Serafin’s Fish Tacos ($10.99) are quoted as, the “Best Fish Tacos in Town.” Fried tilapia, “tangy” cabbage, pico de gallo, shredded cheese, a “ranchero” sauce, rolled in a flour tortilla then grilled is essentially a fish burrito. The idea is “outside the box,” but rolling a crispy piece of tilapia inside a flour tortilla with slaw and a creamy sauce makes little sense. The fish batter is tasty, but turns soggy due to all the “fixins” inside the burrito.
Offering five different proteins for their Po’ Boy, the toasted baguette with creole mayo is best consumed with the fried oysters. Substituting Red Beans and Rice instead of fries seemed like a good idea at the time. To my dismay, the ratio of rice to red beans was 4 to 1. My counterpart lucked out with the gumbo. A Cajun specialty, the “Dark Roux” is hard to master. Not too burnt but just dark enough, the gumbo was a well-seasoned stew and rich enough to stick to my bones.

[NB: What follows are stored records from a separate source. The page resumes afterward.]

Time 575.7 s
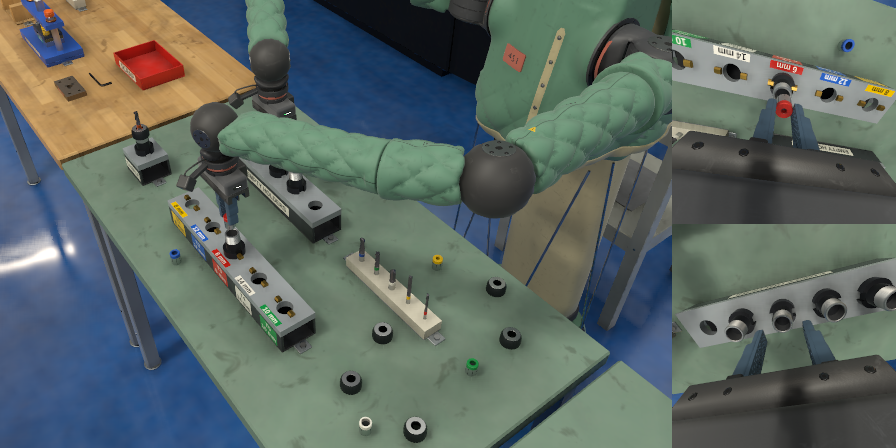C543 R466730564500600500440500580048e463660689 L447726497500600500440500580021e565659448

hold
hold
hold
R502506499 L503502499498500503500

Crab cakes are often replete with bread and other extraneous fillers. The Lump Crab Cake Sandwich ($11.99) barely has enough filler to hold itself together, which is a good sign. The remoulade on the wheat bun was just sweet and rich enough to augment the crab cake.

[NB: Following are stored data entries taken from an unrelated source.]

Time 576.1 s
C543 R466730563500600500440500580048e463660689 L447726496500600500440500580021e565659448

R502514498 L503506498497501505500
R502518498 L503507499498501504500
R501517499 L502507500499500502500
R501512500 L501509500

Dining with a large party? If so, Half Shells has you covered. Boil it Big offers different varieties of crab. The Beach Party serves 4 at $49.99.

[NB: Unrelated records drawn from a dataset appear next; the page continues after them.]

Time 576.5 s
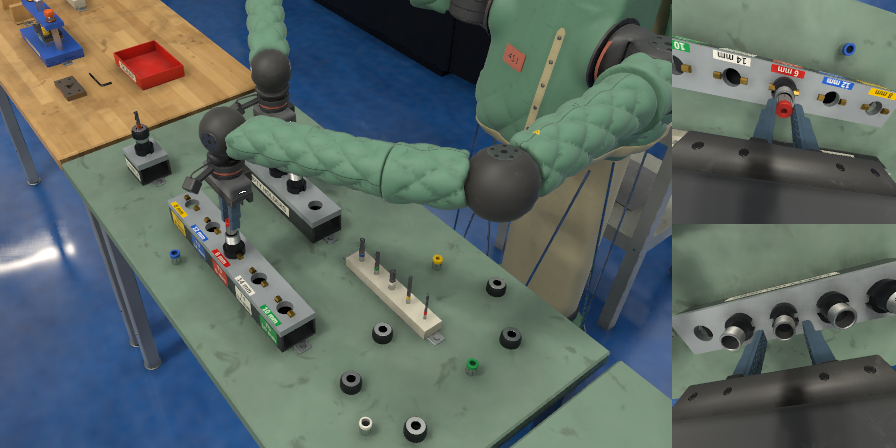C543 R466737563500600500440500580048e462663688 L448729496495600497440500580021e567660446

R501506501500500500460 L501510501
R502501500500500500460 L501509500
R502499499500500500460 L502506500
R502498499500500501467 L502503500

Aiming to please, Half Shells offers over ten different sides to accompany your entrée. Take your time and choose wisely. But they can be hit or miss depending on the day.
Taking a moment to breathe, I pondered over the three desert options. Making it easy, I usually ask for, “the house specialty, please.” In this case, homemade bread pudding ($4.99) was the server’s decision. Coming in a bowl, soaked in a whiskey anglaise the massive piece of bread pudding made my heart stop.
“Really, sir, did you not just see how much I ate, and now you want me to consume this?”
Tasting like a gourmet version of “Cinnabon,” the pudding, sans raisins, was hot and particularly tasty on the chilly evening that we last visited the restaurant. Needless to say, the portion was large enough that between the two of us, we only managed a few bites.
Overall, our server was well versed and an obvious veteran of Half Shells. Sadly, his expeditious intent flooded our table with entrees before we were finished with our appetizers, leaving little room to maneuver.
P.S: If you work in Plano or use the Tollway as part of your daily commute, stop at Half Shells for happy hour, offered Monday through Friday, from 4-7 p.m. Those $2 domestic lights, $3 wells, and $3.50 ritas will turn any bad day into a good one.